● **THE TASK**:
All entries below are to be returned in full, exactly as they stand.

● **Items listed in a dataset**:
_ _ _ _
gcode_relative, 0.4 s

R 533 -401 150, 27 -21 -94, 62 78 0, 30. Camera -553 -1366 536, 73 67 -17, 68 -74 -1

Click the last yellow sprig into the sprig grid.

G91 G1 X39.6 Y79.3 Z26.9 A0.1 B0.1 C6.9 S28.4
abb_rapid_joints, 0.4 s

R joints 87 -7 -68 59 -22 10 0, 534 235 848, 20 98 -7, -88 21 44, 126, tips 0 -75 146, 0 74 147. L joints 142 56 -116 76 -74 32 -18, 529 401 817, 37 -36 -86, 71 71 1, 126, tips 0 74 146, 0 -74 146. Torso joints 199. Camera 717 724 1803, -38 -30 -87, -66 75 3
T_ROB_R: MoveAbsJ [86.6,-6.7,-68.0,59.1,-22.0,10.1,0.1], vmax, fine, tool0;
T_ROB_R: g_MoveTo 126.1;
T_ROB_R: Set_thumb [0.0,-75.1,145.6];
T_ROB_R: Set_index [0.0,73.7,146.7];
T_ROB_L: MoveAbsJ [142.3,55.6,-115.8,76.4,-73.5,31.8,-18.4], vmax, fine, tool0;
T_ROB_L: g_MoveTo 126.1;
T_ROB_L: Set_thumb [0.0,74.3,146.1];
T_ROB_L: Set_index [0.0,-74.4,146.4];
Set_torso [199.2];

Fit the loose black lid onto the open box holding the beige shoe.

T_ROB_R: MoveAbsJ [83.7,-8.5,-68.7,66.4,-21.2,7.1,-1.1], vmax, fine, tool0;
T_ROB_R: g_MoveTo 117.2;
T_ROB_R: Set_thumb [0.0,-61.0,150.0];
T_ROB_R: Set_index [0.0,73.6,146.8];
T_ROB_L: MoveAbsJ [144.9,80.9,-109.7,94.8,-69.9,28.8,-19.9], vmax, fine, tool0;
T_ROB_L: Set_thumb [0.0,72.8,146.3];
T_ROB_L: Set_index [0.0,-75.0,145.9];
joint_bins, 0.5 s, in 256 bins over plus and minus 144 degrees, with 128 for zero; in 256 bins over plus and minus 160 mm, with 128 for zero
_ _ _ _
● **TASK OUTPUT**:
gcode_relative, 0.4 s

R 533 -401 150, 27 -21 -94, 62 78 0, 30. Camera -553 -1366 536, 73 67 -17, 68 -74 -1

Click the last yellow sprig into the sprig grid.

G91 G1 X39.6 Y79.3 Z26.9 A0.1 B0.1 C6.9 S28.4
abb_rapid_joints, 0.4 s

R joints 87 -7 -68 59 -22 10 0, 534 235 848, 20 98 -7, -88 21 44, 126, tips 0 -75 146, 0 74 147. L joints 142 56 -116 76 -74 32 -18, 529 401 817, 37 -36 -86, 71 71 1, 126, tips 0 74 146, 0 -74 146. Torso joints 199. Camera 717 724 1803, -38 -30 -87, -66 75 3
T_ROB_R: MoveAbsJ [86.6,-6.7,-68.0,59.1,-22.0,10.1,0.1], vmax, fine, tool0;
T_ROB_R: g_MoveTo 126.1;
T_ROB_R: Set_thumb [0.0,-75.1,145.6];
T_ROB_R: Set_index [0.0,73.7,146.7];
T_ROB_L: MoveAbsJ [142.3,55.6,-115.8,76.4,-73.5,31.8,-18.4], vmax, fine, tool0;
T_ROB_L: g_MoveTo 126.1;
T_ROB_L: Set_thumb [0.0,74.3,146.1];
T_ROB_L: Set_index [0.0,-74.4,146.4];
Set_torso [199.2];

Fit the loose black lid onto the open box holding the beige shoe.

T_ROB_R: MoveAbsJ [83.7,-8.5,-68.7,66.4,-21.2,7.1,-1.1], vmax, fine, tool0;
T_ROB_R: g_MoveTo 117.2;
T_ROB_R: Set_thumb [0.0,-61.0,150.0];
T_ROB_R: Set_index [0.0,73.6,146.8];
T_ROB_L: MoveAbsJ [144.9,80.9,-109.7,94.8,-69.9,28.8,-19.9], vmax, fine, tool0;
T_ROB_L: Set_thumb [0.0,72.8,146.3];
T_ROB_L: Set_index [0.0,-75.0,145.9];
joint_bins, 0.5 s, in 256 bins over plus and minus 144 degrees, with 128 for zero; in 256 bins over plus and minus 160 mm, with 128 for zero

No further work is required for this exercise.